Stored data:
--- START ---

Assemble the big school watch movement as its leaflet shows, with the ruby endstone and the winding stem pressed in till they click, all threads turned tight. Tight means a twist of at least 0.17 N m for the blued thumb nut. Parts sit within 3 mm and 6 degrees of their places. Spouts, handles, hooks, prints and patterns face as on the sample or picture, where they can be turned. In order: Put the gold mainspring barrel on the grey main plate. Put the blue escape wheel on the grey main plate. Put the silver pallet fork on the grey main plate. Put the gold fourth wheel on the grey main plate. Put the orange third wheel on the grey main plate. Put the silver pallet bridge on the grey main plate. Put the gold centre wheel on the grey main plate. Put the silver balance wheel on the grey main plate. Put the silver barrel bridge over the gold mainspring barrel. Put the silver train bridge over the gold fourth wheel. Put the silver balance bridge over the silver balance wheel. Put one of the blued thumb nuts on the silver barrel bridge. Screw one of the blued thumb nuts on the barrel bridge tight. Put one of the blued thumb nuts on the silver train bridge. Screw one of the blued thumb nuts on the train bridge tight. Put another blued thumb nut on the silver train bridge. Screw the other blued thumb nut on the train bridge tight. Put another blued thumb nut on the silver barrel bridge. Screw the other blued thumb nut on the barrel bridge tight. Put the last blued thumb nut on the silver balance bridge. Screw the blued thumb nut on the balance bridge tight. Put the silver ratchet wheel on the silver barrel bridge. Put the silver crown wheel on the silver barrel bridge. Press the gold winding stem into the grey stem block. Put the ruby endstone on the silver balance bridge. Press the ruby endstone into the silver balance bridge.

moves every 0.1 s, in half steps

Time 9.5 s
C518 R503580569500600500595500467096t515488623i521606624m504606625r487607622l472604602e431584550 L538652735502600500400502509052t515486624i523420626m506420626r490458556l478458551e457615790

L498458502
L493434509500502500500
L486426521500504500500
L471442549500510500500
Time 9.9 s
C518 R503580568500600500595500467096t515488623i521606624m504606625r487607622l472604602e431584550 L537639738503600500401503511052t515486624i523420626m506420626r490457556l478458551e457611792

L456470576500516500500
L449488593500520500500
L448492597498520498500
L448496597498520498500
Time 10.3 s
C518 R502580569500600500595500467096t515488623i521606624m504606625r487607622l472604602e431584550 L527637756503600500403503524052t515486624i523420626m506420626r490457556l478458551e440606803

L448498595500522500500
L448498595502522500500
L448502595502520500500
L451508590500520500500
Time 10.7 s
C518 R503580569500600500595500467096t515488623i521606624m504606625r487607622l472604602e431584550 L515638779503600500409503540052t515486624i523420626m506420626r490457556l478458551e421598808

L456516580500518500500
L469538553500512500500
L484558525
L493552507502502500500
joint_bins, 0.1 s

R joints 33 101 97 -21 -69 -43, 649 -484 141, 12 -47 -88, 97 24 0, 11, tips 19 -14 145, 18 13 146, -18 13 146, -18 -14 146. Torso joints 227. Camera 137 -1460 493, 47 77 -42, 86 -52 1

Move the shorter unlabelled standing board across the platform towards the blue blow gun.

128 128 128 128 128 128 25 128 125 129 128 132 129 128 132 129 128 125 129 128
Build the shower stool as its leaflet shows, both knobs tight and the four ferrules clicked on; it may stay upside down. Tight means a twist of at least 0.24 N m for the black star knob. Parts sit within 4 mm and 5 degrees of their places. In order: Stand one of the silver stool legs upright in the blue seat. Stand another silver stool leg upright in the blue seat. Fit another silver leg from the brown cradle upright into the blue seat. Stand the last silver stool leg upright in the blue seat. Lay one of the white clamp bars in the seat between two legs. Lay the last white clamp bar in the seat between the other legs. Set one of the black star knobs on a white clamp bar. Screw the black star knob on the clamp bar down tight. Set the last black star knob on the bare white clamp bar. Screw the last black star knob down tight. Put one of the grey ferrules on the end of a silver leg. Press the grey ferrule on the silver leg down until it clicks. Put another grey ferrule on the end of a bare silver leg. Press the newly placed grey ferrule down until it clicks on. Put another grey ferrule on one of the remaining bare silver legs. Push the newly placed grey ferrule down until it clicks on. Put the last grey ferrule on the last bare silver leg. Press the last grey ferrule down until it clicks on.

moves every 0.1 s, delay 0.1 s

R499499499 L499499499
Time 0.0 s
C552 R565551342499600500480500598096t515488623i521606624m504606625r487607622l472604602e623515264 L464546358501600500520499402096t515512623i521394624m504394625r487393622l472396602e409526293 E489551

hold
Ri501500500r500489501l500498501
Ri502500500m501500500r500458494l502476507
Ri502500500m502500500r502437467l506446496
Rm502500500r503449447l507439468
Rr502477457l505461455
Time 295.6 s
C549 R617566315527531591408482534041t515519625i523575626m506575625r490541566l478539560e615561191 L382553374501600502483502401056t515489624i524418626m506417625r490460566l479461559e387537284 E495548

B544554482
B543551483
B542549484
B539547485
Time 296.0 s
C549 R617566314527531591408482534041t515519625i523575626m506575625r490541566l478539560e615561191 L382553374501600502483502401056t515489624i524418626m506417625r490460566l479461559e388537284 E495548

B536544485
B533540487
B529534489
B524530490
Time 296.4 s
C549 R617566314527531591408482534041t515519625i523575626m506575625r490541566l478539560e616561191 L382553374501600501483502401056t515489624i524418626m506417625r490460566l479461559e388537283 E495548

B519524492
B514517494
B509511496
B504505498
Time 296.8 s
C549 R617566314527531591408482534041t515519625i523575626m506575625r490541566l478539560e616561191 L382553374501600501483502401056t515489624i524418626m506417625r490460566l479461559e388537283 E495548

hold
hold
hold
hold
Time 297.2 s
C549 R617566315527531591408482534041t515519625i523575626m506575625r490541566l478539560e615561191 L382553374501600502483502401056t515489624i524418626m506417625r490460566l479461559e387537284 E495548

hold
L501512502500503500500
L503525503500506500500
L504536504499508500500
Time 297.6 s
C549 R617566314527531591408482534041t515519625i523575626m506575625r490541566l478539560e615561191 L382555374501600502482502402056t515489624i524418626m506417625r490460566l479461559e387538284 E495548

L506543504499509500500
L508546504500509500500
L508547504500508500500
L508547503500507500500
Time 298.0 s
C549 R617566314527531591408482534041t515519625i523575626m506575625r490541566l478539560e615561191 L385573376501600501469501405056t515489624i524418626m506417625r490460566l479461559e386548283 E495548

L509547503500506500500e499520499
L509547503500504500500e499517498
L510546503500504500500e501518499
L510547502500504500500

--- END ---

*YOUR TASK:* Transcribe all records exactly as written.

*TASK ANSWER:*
Assemble the big school watch movement as its leaflet shows, with the ruby endstone and the winding stem pressed in till they click, all threads turned tight. Tight means a twist of at least 0.17 N m for the blued thumb nut. Parts sit within 3 mm and 6 degrees of their places. Spouts, handles, hooks, prints and patterns face as on the sample or picture, where they can be turned. In order: Put the gold mainspring barrel on the grey main plate. Put the blue escape wheel on the grey main plate. Put the silver pallet fork on the grey main plate. Put the gold fourth wheel on the grey main plate. Put the orange third wheel on the grey main plate. Put the silver pallet bridge on the grey main plate. Put the gold centre wheel on the grey main plate. Put the silver balance wheel on the grey main plate. Put the silver barrel bridge over the gold mainspring barrel. Put the silver train bridge over the gold fourth wheel. Put the silver balance bridge over the silver balance wheel. Put one of the blued thumb nuts on the silver barrel bridge. Screw one of the blued thumb nuts on the barrel bridge tight. Put one of the blued thumb nuts on the silver train bridge. Screw one of the blued thumb nuts on the train bridge tight. Put another blued thumb nut on the silver train bridge. Screw the other blued thumb nut on the train bridge tight. Put another blued thumb nut on the silver barrel bridge. Screw the other blued thumb nut on the barrel bridge tight. Put the last blued thumb nut on the silver balance bridge. Screw the blued thumb nut on the balance bridge tight. Put the silver ratchet wheel on the silver barrel bridge. Put the silver crown wheel on the silver barrel bridge. Press the gold winding stem into the grey stem block. Put the ruby endstone on the silver balance bridge. Press the ruby endstone into the silver balance bridge.

moves every 0.1 s, in half steps

Time 9.5 s
C518 R503580569500600500595500467096t515488623i521606624m504606625r487607622l472604602e431584550 L538652735502600500400502509052t515486624i523420626m506420626r490458556l478458551e457615790

L498458502
L493434509500502500500
L486426521500504500500
L471442549500510500500
Time 9.9 s
C518 R503580568500600500595500467096t515488623i521606624m504606625r487607622l472604602e431584550 L537639738503600500401503511052t515486624i523420626m506420626r490457556l478458551e457611792

L456470576500516500500
L449488593500520500500
L448492597498520498500
L448496597498520498500
Time 10.3 s
C518 R502580569500600500595500467096t515488623i521606624m504606625r487607622l472604602e431584550 L527637756503600500403503524052t515486624i523420626m506420626r490457556l478458551e440606803

L448498595500522500500
L448498595502522500500
L448502595502520500500
L451508590500520500500
Time 10.7 s
C518 R503580569500600500595500467096t515488623i521606624m504606625r487607622l472604602e431584550 L515638779503600500409503540052t515486624i523420626m506420626r490457556l478458551e421598808

L456516580500518500500
L469538553500512500500
L484558525
L493552507502502500500
joint_bins, 0.1 s

R joints 33 101 97 -21 -69 -43, 649 -484 141, 12 -47 -88, 97 24 0, 11, tips 19 -14 145, 18 13 146, -18 13 146, -18 -14 146. Torso joints 227. Camera 137 -1460 493, 47 77 -42, 86 -52 1

Move the shorter unlabelled standing board across the platform towards the blue blow gun.

128 128 128 128 128 128 25 128 125 129 128 132 129 128 132 129 128 125 129 128
Build the shower stool as its leaflet shows, both knobs tight and the four ferrules clicked on; it may stay upside down. Tight means a twist of at least 0.24 N m for the black star knob. Parts sit within 4 mm and 5 degrees of their places. In order: Stand one of the silver stool legs upright in the blue seat. Stand another silver stool leg upright in the blue seat. Fit another silver leg from the brown cradle upright into the blue seat. Stand the last silver stool leg upright in the blue seat. Lay one of the white clamp bars in the seat between two legs. Lay the last white clamp bar in the seat between the other legs. Set one of the black star knobs on a white clamp bar. Screw the black star knob on the clamp bar down tight. Set the last black star knob on the bare white clamp bar. Screw the last black star knob down tight. Put one of the grey ferrules on the end of a silver leg. Press the grey ferrule on the silver leg down until it clicks. Put another grey ferrule on the end of a bare silver leg. Press the newly placed grey ferrule down until it clicks on. Put another grey ferrule on one of the remaining bare silver legs. Push the newly placed grey ferrule down until it clicks on. Put the last grey ferrule on the last bare silver leg. Press the last grey ferrule down until it clicks on.

moves every 0.1 s, delay 0.1 s

R499499499 L499499499
Time 0.0 s
C552 R565551342499600500480500598096t515488623i521606624m504606625r487607622l472604602e623515264 L464546358501600500520499402096t515512623i521394624m504394625r487393622l472396602e409526293 E489551

hold
Ri501500500r500489501l500498501
Ri502500500m501500500r500458494l502476507
Ri502500500m502500500r502437467l506446496
Rm502500500r503449447l507439468
Rr502477457l505461455
Time 295.6 s
C549 R617566315527531591408482534041t515519625i523575626m506575625r490541566l478539560e615561191 L382553374501600502483502401056t515489624i524418626m506417625r490460566l479461559e387537284 E495548

B544554482
B543551483
B542549484
B539547485
Time 296.0 s
C549 R617566314527531591408482534041t515519625i523575626m506575625r490541566l478539560e615561191 L382553374501600502483502401056t515489624i524418626m506417625r490460566l479461559e388537284 E495548

B536544485
B533540487
B529534489
B524530490
Time 296.4 s
C549 R617566314527531591408482534041t515519625i523575626m506575625r490541566l478539560e616561191 L382553374501600501483502401056t515489624i524418626m506417625r490460566l479461559e388537283 E495548

B519524492
B514517494
B509511496
B504505498
Time 296.8 s
C549 R617566314527531591408482534041t515519625i523575626m506575625r490541566l478539560e616561191 L382553374501600501483502401056t515489624i524418626m506417625r490460566l479461559e388537283 E495548

hold
hold
hold
hold
Time 297.2 s
C549 R617566315527531591408482534041t515519625i523575626m506575625r490541566l478539560e615561191 L382553374501600502483502401056t515489624i524418626m506417625r490460566l479461559e387537284 E495548

hold
L501512502500503500500
L503525503500506500500
L504536504499508500500
Time 297.6 s
C549 R617566314527531591408482534041t515519625i523575626m506575625r490541566l478539560e615561191 L382555374501600502482502402056t515489624i524418626m506417625r490460566l479461559e387538284 E495548

L506543504499509500500
L508546504500509500500
L508547504500508500500
L508547503500507500500
Time 298.0 s
C549 R617566314527531591408482534041t515519625i523575626m506575625r490541566l478539560e615561191 L385573376501600501469501405056t515489624i524418626m506417625r490460566l479461559e386548283 E495548

L509547503500506500500e499520499
L509547503500504500500e499517498
L510546503500504500500e501518499
L510547502500504500500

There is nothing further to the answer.